Before we move on, there is one more thing that we might use AT commands for, and that is to read the 3-axis accelerometer that these boards have. You can access this data by sending the following command:
uart.write('AT+GETSENSOR\r\n')
This will return acceleration data in X,Y,Z as well as an estimated angle the board is tilted at. We aren't gonna be using this in this guide, but it's just a handy thing to know if your project calls for it. With our boards configured, we are ready to get the all-important distance data, which is going to come out of the 2nd UART channel. AT commands will not work on this 2nd channel - it only outputs distance data, so ensure you have sorted all your configurations before moving on.
Now that we have our hardware sorted, it's time to configure our UB03 boards. These boards actually have 2 UART channels - one for sending AT commands (which is used for configuration), and another for data output (this is where we will get all of our distance data). There are 2 USB ports and 2 sets of TX and RX pins to access these channels, which can be a bit confusing at first but makes sense once you understand the system.
For configuration, we're going to use our microcontroller to send AT commands to the boards. Let's start by connecting the TX and RX pins of the configuration UART to the microcontroller. These will be labelled as TX1 and RX1 on the underside of the BU03 board.
You can connect these to any UART peripheral on your microcontroller. We are using pins 0 and 1 on the Arduino for this example, if you use other pins you will need to alter your code accordingly. We will also need to supply power to the board which can be done through GND and any of the 3.3 V and 5 V pins. The image below shows the board fully connected.
Unfortunately, this board is a tad too wide to fit on a standard breadboard. We are making do and hanging it off one side like in the image as it makes it easy to swap out boards if you are configuring a number of them.
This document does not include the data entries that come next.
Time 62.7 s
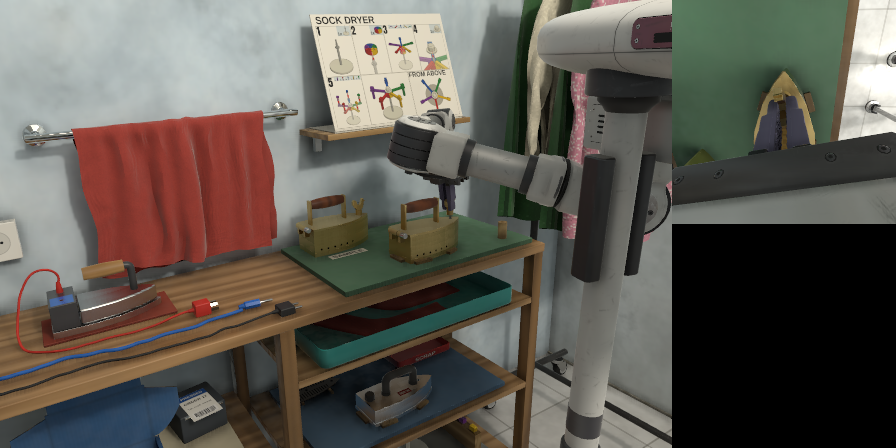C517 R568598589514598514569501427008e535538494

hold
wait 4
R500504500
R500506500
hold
We are going to be using Arduino IDE to program our Pico. Plug the Pico into a PC, open up the IDE, and paste in the following configuration code:
void setup() {
// Initialize USB Serial for debugging
Serial.begin(115200);
while (!Serial) {
; // Wait for USB serial port to connect
}
Serial.println("Starting board configuration...");
// Initialize hardware UART on pins 0 (RX) and 1 (TX) for UWB communication
Serial1.begin(115200);
delay(2000); // Give some time for everything to get ready
// Send configuration command
Serial.println("Sending AT+SETCFG command...");
Serial1.print("AT+SETCFG=0,0,1,1\r\n");
delay(1000);
// Check for response
if (Serial1.available()) {
String response = Serial1.readString();
Serial.println(response);
}
delay(3000);
// Save configuration
Serial.println("Sending AT+SAVE command...");
Serial1.print("AT+SAVE\r\n");
delay(3000);
// Check for response
if (Serial1.available()) {
String response = Serial1.readString();
Serial.println(response);
}
// Get current configuration to verify
Serial.println("Sending AT+GETCFG command...");
Serial1.print("AT+GETCFG\r\n");
delay(100);
// Check for response
if (Serial1.available()) {
String response = Serial1.readString();
Serial.println(response);
}
}
void loop() {
}
Configuring the board is straightforward and primarily relies on the "AT+SETCFG=1,1,1,1" command. This command has 4 options which configure the behaviour of the board. Here is a rundown of them in order:
- Board ID (0 to 7): This first number is the ID number that will be assigned to that board and is vitally important when reading distances. Each board in your network has to have a unique ID (except for the tag which we will look at next). If two boards share an ID, you will get conflicting data and incorrect readings. Distance measurements are only output from a board with an ID of 0. If you plug your pico into a board with an ID of 1 or 3 or 6, nothing will come out. Only boards with an ID of 0 will output distance data.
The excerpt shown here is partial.